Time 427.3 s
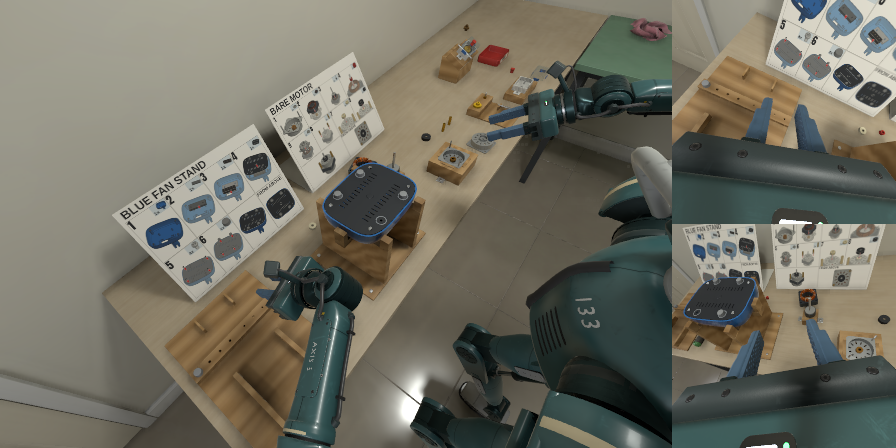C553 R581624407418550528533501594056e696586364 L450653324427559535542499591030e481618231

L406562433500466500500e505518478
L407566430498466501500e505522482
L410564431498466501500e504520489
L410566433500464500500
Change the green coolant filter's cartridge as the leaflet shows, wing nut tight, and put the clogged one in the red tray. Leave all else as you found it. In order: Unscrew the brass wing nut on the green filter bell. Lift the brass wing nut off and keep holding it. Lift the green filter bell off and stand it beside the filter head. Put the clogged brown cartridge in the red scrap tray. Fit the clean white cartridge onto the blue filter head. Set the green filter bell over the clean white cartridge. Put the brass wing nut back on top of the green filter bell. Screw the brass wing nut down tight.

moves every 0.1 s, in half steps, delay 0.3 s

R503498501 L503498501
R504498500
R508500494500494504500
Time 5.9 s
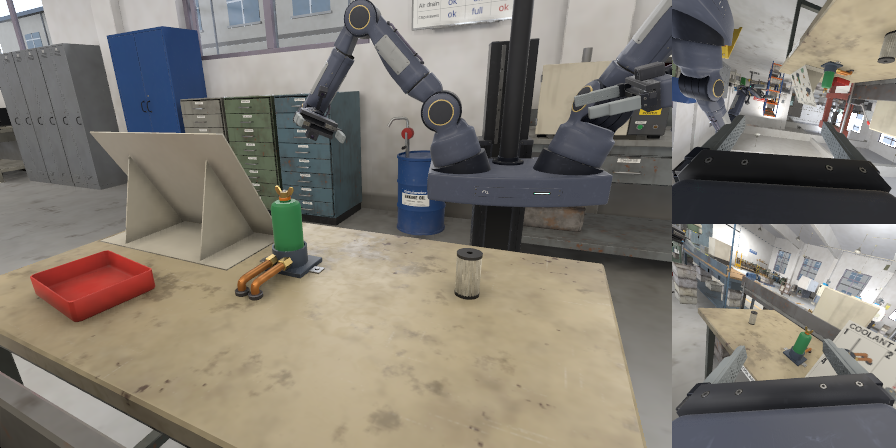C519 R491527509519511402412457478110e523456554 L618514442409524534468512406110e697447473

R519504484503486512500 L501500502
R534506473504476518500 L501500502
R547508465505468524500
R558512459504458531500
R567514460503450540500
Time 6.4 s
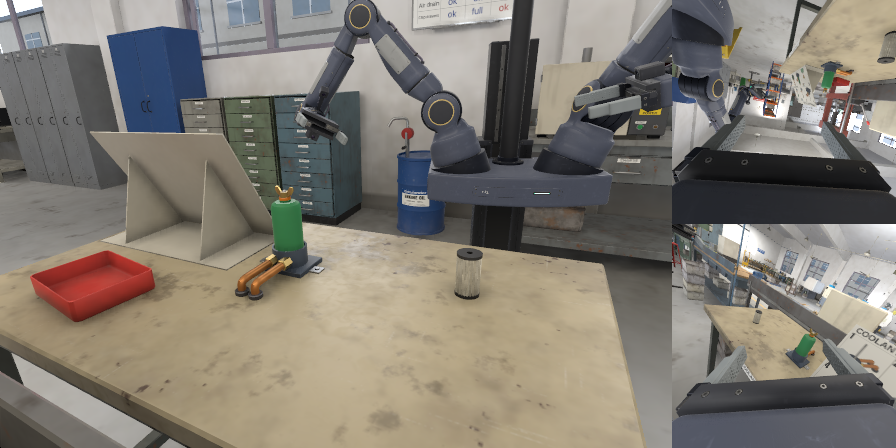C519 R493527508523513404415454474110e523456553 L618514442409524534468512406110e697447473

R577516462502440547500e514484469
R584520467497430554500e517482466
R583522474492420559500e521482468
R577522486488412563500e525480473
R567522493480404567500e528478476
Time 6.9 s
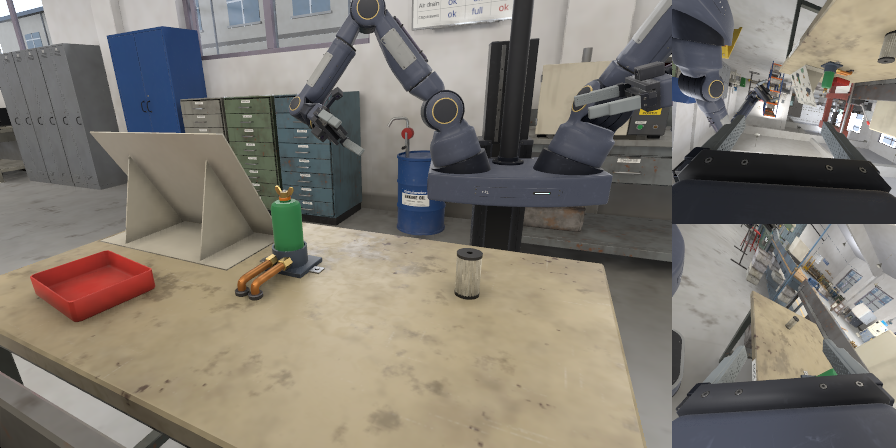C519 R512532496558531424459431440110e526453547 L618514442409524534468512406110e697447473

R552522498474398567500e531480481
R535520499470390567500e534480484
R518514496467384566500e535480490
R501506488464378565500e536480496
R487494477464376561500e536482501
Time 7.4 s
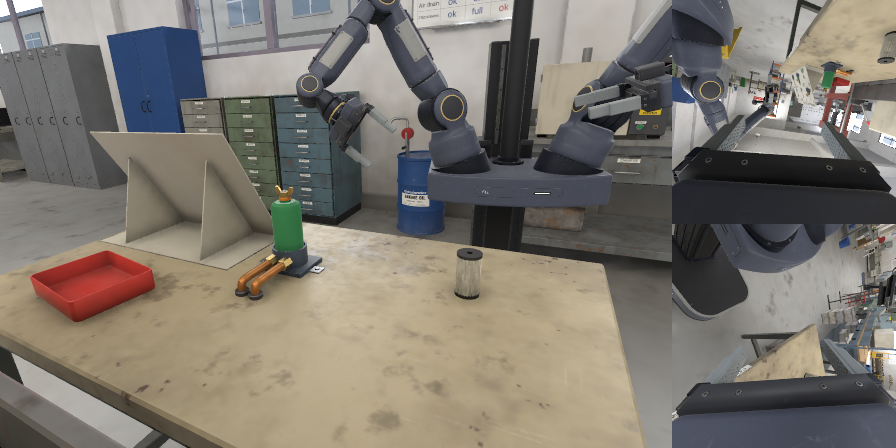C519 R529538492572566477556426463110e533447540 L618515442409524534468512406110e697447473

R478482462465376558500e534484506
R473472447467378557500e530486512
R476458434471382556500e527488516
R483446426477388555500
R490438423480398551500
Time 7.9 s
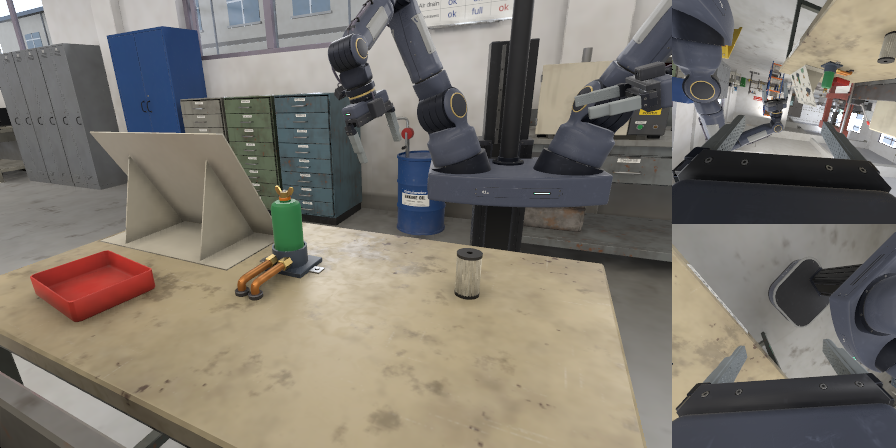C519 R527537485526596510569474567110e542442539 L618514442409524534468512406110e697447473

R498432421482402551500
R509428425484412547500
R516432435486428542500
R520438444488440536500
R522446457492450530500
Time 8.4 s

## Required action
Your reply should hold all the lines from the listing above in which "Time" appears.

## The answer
Time 427.3 s
Time 5.9 s
Time 6.4 s
Time 6.9 s
Time 7.4 s
Time 7.9 s
Time 8.4 s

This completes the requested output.